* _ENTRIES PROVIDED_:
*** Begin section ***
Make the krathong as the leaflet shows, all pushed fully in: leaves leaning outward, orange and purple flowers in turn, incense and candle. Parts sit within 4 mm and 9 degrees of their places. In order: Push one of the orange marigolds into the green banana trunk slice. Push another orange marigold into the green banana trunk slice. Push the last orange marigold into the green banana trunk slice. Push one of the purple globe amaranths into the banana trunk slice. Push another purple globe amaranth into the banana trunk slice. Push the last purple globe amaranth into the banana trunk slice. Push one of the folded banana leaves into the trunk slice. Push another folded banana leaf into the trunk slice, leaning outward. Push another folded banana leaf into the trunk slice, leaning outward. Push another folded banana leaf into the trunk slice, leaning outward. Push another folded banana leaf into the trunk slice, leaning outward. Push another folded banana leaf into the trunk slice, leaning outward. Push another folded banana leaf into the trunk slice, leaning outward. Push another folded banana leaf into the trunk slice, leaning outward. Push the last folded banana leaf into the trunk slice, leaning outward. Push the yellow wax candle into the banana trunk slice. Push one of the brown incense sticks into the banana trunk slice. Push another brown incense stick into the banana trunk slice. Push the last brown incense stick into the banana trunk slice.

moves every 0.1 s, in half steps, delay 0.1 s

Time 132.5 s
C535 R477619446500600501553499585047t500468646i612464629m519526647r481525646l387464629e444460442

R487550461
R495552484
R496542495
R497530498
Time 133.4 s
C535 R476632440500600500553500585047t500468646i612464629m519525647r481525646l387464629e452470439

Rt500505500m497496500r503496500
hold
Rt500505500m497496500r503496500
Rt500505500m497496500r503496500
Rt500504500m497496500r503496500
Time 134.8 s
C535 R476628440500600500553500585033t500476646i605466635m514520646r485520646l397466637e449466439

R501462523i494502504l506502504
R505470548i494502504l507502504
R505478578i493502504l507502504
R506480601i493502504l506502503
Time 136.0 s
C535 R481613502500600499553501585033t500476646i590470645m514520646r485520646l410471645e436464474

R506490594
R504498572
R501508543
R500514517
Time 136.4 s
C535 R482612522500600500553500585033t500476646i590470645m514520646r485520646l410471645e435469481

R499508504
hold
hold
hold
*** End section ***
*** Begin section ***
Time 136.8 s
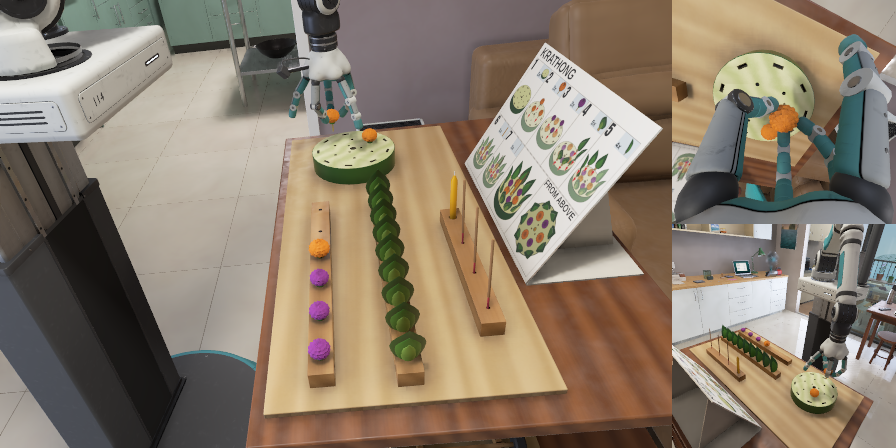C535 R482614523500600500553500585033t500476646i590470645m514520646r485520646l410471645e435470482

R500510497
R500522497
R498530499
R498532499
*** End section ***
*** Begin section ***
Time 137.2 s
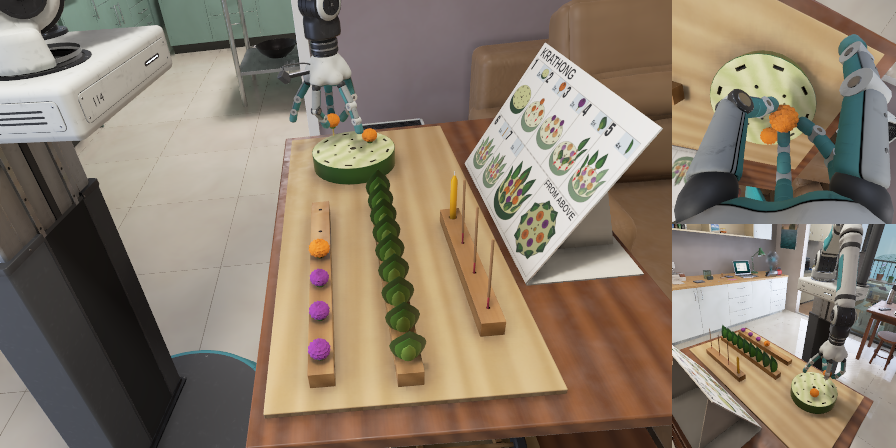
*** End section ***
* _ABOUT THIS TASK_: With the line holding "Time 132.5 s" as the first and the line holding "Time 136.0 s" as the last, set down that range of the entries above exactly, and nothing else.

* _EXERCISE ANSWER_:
Time 132.5 s
C535 R477619446500600501553499585047t500468646i612464629m519526647r481525646l387464629e444460442

R487550461
R495552484
R496542495
R497530498
Time 133.4 s
C535 R476632440500600500553500585047t500468646i612464629m519525647r481525646l387464629e452470439

Rt500505500m497496500r503496500
hold
Rt500505500m497496500r503496500
Rt500505500m497496500r503496500
Rt500504500m497496500r503496500
Time 134.8 s
C535 R476628440500600500553500585033t500476646i605466635m514520646r485520646l397466637e449466439

R501462523i494502504l506502504
R505470548i494502504l507502504
R505478578i493502504l507502504
R506480601i493502504l506502503
Time 136.0 s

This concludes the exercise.